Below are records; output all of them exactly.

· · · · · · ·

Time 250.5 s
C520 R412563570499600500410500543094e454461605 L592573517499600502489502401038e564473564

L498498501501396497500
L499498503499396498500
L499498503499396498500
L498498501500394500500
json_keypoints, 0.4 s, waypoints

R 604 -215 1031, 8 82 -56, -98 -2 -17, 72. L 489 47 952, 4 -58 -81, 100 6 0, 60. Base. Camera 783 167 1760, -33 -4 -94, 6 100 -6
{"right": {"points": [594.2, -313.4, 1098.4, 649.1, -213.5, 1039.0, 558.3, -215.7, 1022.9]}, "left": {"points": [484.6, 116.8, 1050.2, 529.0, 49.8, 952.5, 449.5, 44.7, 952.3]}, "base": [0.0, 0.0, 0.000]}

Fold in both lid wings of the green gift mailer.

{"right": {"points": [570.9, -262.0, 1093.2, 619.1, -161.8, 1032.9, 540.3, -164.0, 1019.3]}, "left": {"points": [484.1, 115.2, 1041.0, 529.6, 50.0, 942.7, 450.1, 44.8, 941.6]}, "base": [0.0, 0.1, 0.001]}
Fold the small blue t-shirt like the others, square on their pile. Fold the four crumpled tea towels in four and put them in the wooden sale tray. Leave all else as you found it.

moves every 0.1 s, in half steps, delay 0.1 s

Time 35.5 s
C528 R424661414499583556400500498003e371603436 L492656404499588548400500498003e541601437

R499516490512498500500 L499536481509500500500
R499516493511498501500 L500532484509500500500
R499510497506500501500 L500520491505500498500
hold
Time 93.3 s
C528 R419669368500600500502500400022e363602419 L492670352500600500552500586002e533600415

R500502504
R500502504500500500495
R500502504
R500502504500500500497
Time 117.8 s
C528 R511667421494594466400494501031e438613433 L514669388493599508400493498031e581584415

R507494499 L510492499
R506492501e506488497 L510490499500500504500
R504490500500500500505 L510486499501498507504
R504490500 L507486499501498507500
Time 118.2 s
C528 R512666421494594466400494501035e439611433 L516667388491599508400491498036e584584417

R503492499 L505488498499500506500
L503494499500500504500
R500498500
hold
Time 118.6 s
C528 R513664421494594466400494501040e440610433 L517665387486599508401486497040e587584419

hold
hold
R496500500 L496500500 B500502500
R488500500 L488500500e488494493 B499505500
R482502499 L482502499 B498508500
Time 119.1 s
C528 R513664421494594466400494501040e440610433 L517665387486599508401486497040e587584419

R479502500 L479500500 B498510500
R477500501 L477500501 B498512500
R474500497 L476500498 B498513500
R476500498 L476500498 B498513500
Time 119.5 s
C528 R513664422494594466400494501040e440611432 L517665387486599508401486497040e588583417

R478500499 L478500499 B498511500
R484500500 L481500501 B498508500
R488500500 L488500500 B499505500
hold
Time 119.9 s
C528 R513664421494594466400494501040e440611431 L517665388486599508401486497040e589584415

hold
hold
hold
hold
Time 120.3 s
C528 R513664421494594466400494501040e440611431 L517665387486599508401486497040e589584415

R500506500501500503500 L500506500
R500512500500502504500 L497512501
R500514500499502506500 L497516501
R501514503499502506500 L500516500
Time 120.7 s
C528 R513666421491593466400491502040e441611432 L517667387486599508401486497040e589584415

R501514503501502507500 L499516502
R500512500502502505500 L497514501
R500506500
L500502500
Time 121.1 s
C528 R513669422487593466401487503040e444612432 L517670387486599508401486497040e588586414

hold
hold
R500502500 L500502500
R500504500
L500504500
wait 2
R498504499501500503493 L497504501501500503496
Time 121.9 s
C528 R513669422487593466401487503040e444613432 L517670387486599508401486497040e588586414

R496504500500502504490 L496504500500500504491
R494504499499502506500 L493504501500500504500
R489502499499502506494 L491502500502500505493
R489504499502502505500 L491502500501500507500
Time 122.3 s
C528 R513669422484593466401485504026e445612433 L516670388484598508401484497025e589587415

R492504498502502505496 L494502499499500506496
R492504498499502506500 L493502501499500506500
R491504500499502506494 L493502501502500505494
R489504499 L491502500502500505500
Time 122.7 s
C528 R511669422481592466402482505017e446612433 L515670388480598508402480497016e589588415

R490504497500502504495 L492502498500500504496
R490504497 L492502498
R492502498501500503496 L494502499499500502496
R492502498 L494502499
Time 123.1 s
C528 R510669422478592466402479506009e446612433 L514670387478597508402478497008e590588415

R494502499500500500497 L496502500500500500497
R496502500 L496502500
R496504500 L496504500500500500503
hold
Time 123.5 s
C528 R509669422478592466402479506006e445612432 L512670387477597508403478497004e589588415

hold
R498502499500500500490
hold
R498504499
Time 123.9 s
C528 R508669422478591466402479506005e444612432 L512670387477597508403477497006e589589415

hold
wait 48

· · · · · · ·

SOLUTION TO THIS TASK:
Time 250.5 s
C520 R412563570499600500410500543094e454461605 L592573517499600502489502401038e564473564

L498498501501396497500
L499498503499396498500
L499498503499396498500
L498498501500394500500
json_keypoints, 0.4 s, waypoints

R 604 -215 1031, 8 82 -56, -98 -2 -17, 72. L 489 47 952, 4 -58 -81, 100 6 0, 60. Base. Camera 783 167 1760, -33 -4 -94, 6 100 -6
{"right": {"points": [594.2, -313.4, 1098.4, 649.1, -213.5, 1039.0, 558.3, -215.7, 1022.9]}, "left": {"points": [484.6, 116.8, 1050.2, 529.0, 49.8, 952.5, 449.5, 44.7, 952.3]}, "base": [0.0, 0.0, 0.000]}

Fold in both lid wings of the green gift mailer.

{"right": {"points": [570.9, -262.0, 1093.2, 619.1, -161.8, 1032.9, 540.3, -164.0, 1019.3]}, "left": {"points": [484.1, 115.2, 1041.0, 529.6, 50.0, 942.7, 450.1, 44.8, 941.6]}, "base": [0.0, 0.1, 0.001]}
Fold the small blue t-shirt like the others, square on their pile. Fold the four crumpled tea towels in four and put them in the wooden sale tray. Leave all else as you found it.

moves every 0.1 s, in half steps, delay 0.1 s

Time 35.5 s
C528 R424661414499583556400500498003e371603436 L492656404499588548400500498003e541601437

R499516490512498500500 L499536481509500500500
R499516493511498501500 L500532484509500500500
R499510497506500501500 L500520491505500498500
hold
Time 93.3 s
C528 R419669368500600500502500400022e363602419 L492670352500600500552500586002e533600415

R500502504
R500502504500500500495
R500502504
R500502504500500500497
Time 117.8 s
C528 R511667421494594466400494501031e438613433 L514669388493599508400493498031e581584415

R507494499 L510492499
R506492501e506488497 L510490499500500504500
R504490500500500500505 L510486499501498507504
R504490500 L507486499501498507500
Time 118.2 s
C528 R512666421494594466400494501035e439611433 L516667388491599508400491498036e584584417

R503492499 L505488498499500506500
L503494499500500504500
R500498500
hold
Time 118.6 s
C528 R513664421494594466400494501040e440610433 L517665387486599508401486497040e587584419

hold
hold
R496500500 L496500500 B500502500
R488500500 L488500500e488494493 B499505500
R482502499 L482502499 B498508500
Time 119.1 s
C528 R513664421494594466400494501040e440610433 L517665387486599508401486497040e587584419

R479502500 L479500500 B498510500
R477500501 L477500501 B498512500
R474500497 L476500498 B498513500
R476500498 L476500498 B498513500
Time 119.5 s
C528 R513664422494594466400494501040e440611432 L517665387486599508401486497040e588583417

R478500499 L478500499 B498511500
R484500500 L481500501 B498508500
R488500500 L488500500 B499505500
hold
Time 119.9 s
C528 R513664421494594466400494501040e440611431 L517665388486599508401486497040e589584415

hold
hold
hold
hold
Time 120.3 s
C528 R513664421494594466400494501040e440611431 L517665387486599508401486497040e589584415

R500506500501500503500 L500506500
R500512500500502504500 L497512501
R500514500499502506500 L497516501
R501514503499502506500 L500516500
Time 120.7 s
C528 R513666421491593466400491502040e441611432 L517667387486599508401486497040e589584415

R501514503501502507500 L499516502
R500512500502502505500 L497514501
R500506500
L500502500
Time 121.1 s
C528 R513669422487593466401487503040e444612432 L517670387486599508401486497040e588586414

hold
hold
R500502500 L500502500
R500504500
L500504500
wait 2
R498504499501500503493 L497504501501500503496
Time 121.9 s
C528 R513669422487593466401487503040e444613432 L517670387486599508401486497040e588586414

R496504500500502504490 L496504500500500504491
R494504499499502506500 L493504501500500504500
R489502499499502506494 L491502500502500505493
R489504499502502505500 L491502500501500507500
Time 122.3 s
C528 R513669422484593466401485504026e445612433 L516670388484598508401484497025e589587415

R492504498502502505496 L494502499499500506496
R492504498499502506500 L493502501499500506500
R491504500499502506494 L493502501502500505494
R489504499 L491502500502500505500
Time 122.7 s
C528 R511669422481592466402482505017e446612433 L515670388480598508402480497016e589588415

R490504497500502504495 L492502498500500504496
R490504497 L492502498
R492502498501500503496 L494502499499500502496
R492502498 L494502499
Time 123.1 s
C528 R510669422478592466402479506009e446612433 L514670387478597508402478497008e590588415

R494502499500500500497 L496502500500500500497
R496502500 L496502500
R496504500 L496504500500500500503
hold
Time 123.5 s
C528 R509669422478592466402479506006e445612432 L512670387477597508403478497004e589588415

hold
R498502499500500500490
hold
R498504499
Time 123.9 s
C528 R508669422478591466402479506005e444612432 L512670387477597508403477497006e589589415

hold
wait 48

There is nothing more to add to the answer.